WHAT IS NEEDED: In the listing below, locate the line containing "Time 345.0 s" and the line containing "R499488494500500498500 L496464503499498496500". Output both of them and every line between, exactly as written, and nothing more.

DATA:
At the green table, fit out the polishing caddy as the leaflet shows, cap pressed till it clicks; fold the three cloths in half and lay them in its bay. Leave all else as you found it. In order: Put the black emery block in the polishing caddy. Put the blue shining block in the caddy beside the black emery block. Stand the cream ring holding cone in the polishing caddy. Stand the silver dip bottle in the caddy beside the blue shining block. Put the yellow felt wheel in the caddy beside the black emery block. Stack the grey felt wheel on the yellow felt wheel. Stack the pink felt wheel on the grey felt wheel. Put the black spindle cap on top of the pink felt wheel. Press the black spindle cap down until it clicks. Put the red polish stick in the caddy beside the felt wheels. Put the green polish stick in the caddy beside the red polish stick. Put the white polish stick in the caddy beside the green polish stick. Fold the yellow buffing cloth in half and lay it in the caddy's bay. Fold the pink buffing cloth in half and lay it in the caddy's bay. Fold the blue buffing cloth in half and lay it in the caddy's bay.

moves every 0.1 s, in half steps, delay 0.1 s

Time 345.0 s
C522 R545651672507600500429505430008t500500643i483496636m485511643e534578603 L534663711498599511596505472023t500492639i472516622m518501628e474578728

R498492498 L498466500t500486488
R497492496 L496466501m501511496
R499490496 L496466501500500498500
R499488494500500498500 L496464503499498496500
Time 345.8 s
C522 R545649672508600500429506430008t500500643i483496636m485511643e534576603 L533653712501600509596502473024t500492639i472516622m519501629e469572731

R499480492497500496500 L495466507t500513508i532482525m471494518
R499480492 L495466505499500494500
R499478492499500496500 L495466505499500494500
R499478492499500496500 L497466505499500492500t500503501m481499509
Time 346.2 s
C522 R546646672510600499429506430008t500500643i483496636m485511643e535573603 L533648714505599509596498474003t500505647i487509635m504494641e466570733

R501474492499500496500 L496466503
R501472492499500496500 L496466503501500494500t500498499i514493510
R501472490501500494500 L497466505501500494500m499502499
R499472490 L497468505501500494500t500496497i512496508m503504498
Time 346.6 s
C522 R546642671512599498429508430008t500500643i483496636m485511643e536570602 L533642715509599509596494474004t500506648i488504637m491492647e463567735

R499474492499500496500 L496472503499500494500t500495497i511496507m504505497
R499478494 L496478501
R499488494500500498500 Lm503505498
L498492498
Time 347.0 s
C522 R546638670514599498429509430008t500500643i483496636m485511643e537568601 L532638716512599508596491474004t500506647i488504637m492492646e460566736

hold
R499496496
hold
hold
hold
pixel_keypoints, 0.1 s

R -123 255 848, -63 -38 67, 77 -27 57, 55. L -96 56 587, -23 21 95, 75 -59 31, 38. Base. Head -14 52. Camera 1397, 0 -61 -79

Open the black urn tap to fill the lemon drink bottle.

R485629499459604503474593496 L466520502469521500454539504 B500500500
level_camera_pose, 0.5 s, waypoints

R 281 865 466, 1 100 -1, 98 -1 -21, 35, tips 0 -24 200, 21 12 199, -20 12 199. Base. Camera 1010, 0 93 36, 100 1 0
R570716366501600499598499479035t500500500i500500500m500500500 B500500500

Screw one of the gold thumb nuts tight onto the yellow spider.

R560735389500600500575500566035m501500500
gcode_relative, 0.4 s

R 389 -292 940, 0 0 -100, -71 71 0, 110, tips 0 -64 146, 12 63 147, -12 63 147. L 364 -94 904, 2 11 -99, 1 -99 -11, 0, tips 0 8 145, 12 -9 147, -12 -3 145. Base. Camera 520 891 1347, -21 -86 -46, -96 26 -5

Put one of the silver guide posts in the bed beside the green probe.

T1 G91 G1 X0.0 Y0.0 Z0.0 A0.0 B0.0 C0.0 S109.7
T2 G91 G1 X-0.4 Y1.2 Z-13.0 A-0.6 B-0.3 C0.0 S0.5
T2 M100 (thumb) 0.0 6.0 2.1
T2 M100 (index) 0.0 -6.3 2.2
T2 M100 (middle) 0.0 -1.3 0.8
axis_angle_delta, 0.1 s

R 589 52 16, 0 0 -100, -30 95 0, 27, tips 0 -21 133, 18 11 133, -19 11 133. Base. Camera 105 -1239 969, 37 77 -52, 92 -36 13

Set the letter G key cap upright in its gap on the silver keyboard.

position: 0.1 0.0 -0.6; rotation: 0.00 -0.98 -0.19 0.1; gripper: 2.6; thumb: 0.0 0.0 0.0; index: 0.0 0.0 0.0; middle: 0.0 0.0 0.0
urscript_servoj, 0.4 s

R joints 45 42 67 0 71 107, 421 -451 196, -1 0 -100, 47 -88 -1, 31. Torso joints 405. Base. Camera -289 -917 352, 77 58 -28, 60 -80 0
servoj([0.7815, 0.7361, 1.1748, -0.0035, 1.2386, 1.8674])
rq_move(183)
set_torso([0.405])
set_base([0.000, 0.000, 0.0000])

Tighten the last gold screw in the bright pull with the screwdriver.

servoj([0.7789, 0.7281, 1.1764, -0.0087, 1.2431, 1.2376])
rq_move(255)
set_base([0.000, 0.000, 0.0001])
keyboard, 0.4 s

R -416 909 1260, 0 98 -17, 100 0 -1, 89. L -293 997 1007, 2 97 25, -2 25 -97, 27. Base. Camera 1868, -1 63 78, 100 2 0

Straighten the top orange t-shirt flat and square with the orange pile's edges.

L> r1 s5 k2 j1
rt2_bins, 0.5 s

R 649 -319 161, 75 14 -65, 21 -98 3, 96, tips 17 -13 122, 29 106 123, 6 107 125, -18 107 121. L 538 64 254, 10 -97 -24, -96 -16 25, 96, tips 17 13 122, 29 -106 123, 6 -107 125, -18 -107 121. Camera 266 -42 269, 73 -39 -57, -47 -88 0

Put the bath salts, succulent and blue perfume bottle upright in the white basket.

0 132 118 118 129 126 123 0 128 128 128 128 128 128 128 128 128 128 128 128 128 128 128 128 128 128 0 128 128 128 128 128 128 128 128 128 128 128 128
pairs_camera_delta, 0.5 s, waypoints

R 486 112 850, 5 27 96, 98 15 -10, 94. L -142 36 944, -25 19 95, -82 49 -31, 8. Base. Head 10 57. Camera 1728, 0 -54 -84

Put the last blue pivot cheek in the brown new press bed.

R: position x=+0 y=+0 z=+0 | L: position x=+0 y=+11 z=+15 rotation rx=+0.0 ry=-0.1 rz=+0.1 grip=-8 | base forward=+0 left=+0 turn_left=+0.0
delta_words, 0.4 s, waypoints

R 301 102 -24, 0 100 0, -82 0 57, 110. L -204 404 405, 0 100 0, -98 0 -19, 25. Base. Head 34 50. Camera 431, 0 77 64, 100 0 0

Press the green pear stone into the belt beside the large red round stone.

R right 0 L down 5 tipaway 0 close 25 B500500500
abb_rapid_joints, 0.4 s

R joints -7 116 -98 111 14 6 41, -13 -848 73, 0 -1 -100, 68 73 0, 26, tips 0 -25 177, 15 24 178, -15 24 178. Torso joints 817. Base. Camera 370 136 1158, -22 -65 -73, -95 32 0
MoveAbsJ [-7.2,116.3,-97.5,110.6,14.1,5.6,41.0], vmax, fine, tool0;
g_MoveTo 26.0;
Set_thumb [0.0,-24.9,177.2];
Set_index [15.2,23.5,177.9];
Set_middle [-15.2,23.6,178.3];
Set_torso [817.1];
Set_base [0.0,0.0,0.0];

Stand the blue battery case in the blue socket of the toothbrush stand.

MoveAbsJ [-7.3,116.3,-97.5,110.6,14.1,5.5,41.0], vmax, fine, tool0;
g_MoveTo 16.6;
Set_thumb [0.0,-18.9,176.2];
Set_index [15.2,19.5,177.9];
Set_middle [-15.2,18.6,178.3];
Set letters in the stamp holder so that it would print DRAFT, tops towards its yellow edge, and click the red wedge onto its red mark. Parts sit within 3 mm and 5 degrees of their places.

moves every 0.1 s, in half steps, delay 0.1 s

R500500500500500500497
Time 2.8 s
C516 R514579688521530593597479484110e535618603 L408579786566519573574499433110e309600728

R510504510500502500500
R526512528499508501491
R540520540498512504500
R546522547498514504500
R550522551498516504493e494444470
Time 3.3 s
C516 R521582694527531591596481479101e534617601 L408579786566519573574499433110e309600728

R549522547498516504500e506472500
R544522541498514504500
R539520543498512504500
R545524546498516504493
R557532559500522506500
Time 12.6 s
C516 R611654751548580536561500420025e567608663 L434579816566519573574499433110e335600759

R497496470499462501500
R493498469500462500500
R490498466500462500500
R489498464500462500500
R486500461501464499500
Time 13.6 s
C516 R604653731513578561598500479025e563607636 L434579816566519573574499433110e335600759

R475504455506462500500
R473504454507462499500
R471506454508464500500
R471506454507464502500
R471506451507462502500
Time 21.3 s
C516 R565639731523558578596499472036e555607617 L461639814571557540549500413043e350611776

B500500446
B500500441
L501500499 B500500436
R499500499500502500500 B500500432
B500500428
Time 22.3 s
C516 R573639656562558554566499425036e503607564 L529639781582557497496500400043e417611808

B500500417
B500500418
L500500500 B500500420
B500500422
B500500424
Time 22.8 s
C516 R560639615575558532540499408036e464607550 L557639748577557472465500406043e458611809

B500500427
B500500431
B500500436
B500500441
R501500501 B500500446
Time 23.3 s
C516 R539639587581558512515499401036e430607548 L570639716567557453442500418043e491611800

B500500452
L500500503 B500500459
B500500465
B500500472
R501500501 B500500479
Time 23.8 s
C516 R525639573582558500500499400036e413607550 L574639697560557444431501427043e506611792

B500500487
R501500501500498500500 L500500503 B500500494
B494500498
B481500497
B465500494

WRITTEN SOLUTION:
Time 345.0 s
C522 R545651672507600500429505430008t500500643i483496636m485511643e534578603 L534663711498599511596505472023t500492639i472516622m518501628e474578728

R498492498 L498466500t500486488
R497492496 L496466501m501511496
R499490496 L496466501500500498500
R499488494500500498500 L496464503499498496500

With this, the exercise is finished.